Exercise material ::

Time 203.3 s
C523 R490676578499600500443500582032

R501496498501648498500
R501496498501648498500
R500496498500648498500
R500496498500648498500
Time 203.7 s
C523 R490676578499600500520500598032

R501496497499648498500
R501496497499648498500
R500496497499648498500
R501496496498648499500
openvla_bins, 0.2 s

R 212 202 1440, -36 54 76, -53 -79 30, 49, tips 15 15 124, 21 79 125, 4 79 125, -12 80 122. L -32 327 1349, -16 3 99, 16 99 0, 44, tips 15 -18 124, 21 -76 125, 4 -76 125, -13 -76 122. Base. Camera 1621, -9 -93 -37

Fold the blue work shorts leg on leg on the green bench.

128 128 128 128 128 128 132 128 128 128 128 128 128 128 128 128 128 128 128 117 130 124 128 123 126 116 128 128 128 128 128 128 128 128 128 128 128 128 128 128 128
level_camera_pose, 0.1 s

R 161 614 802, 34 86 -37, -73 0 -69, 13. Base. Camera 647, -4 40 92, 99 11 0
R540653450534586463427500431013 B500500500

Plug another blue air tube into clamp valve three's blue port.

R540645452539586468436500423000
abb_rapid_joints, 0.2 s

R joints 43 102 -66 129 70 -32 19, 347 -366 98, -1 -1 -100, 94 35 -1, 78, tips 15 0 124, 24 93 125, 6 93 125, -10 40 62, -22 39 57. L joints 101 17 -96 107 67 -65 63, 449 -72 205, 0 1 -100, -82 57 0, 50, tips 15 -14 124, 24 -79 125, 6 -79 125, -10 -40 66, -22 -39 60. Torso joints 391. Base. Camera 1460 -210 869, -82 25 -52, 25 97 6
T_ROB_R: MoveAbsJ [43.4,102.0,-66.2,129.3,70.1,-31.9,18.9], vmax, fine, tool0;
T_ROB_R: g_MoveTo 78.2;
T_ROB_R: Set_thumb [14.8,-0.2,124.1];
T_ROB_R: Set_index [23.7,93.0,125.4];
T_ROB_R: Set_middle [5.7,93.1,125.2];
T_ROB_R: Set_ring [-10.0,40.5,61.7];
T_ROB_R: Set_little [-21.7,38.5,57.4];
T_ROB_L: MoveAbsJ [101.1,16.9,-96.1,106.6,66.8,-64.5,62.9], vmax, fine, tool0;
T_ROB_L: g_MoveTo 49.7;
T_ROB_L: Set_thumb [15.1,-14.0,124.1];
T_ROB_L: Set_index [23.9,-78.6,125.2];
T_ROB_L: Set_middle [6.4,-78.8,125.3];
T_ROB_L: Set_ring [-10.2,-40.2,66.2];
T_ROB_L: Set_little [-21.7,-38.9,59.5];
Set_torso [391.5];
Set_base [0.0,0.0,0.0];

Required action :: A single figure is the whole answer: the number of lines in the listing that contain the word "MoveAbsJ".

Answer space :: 2